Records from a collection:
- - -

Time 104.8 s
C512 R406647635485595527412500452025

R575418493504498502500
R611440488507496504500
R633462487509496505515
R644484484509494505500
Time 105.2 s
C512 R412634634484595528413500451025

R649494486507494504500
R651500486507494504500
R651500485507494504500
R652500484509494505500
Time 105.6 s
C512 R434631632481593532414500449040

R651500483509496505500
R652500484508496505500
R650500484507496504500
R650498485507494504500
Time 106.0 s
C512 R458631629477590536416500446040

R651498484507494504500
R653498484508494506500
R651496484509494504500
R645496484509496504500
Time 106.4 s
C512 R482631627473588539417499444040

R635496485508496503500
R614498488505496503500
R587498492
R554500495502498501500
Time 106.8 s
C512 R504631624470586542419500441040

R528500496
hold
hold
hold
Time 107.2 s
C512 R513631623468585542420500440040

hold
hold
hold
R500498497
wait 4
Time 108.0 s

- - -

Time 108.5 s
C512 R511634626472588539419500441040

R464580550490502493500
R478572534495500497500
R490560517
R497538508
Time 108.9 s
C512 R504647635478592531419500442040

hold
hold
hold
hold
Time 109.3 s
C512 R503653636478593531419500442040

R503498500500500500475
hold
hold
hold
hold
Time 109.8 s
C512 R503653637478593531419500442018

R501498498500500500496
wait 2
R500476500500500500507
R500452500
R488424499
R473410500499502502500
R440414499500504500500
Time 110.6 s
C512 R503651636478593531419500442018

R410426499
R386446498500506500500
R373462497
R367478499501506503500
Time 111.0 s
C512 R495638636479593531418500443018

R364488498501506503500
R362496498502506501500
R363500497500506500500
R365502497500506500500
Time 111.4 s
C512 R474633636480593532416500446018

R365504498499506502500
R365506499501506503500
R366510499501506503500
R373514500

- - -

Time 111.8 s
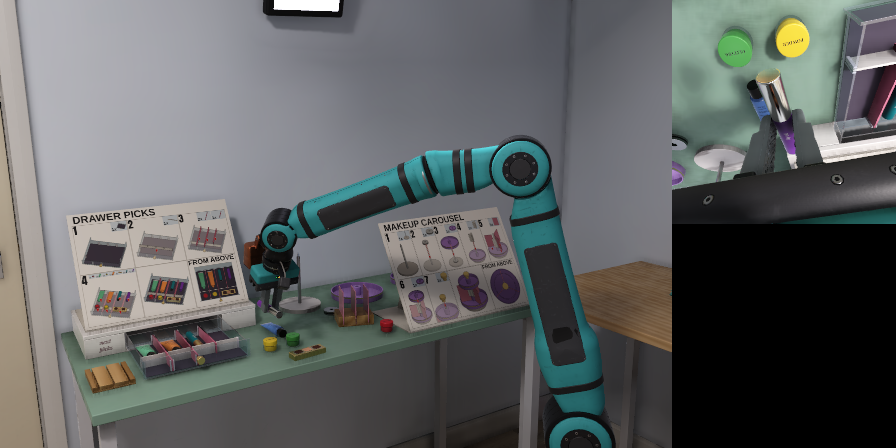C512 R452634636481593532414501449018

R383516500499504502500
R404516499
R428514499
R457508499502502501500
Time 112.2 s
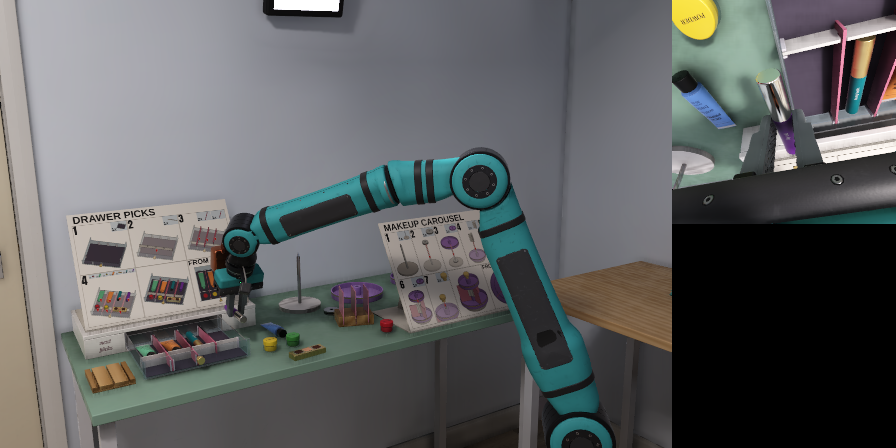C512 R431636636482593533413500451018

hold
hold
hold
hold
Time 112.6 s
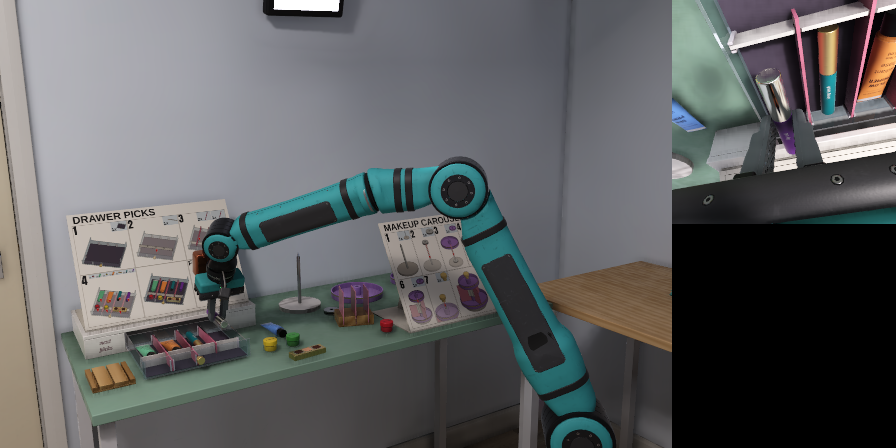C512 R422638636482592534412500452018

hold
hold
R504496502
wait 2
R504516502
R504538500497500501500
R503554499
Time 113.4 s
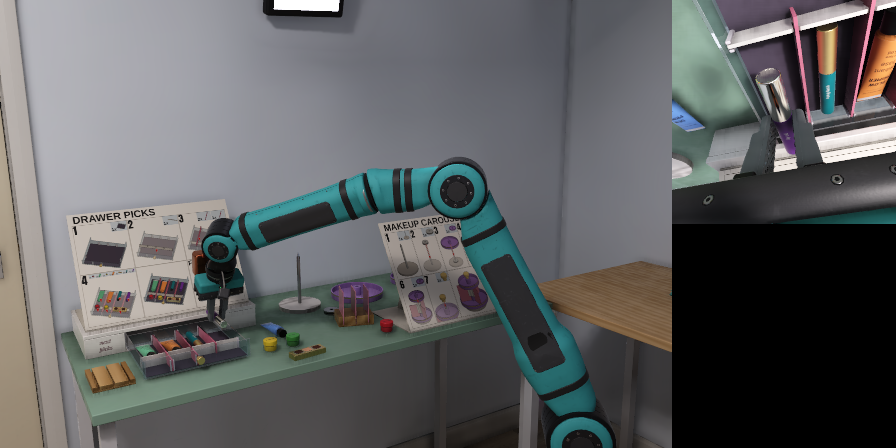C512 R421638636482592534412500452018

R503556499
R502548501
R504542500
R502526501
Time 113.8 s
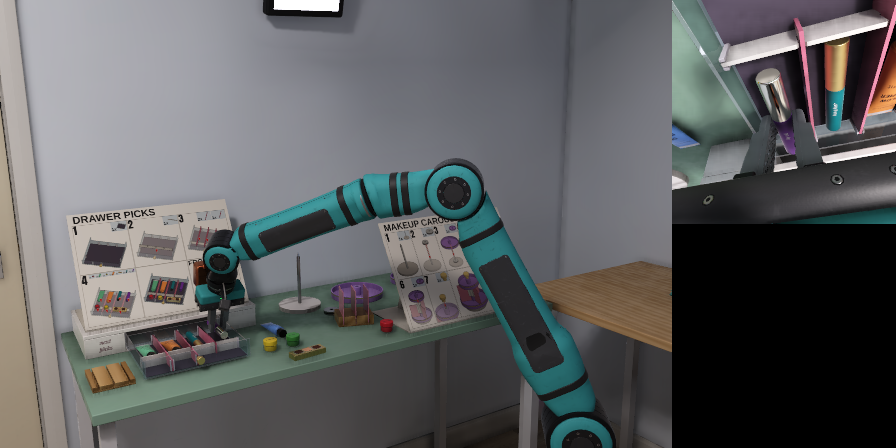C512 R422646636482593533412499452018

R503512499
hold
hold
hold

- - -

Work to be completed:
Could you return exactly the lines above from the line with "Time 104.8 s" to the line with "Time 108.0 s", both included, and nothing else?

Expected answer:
Time 104.8 s
C512 R406647635485595527412500452025

R575418493504498502500
R611440488507496504500
R633462487509496505515
R644484484509494505500
Time 105.2 s
C512 R412634634484595528413500451025

R649494486507494504500
R651500486507494504500
R651500485507494504500
R652500484509494505500
Time 105.6 s
C512 R434631632481593532414500449040

R651500483509496505500
R652500484508496505500
R650500484507496504500
R650498485507494504500
Time 106.0 s
C512 R458631629477590536416500446040

R651498484507494504500
R653498484508494506500
R651496484509494504500
R645496484509496504500
Time 106.4 s
C512 R482631627473588539417499444040

R635496485508496503500
R614498488505496503500
R587498492
R554500495502498501500
Time 106.8 s
C512 R504631624470586542419500441040

R528500496
hold
hold
hold
Time 107.2 s
C512 R513631623468585542420500440040

hold
hold
hold
R500498497
wait 4
Time 108.0 s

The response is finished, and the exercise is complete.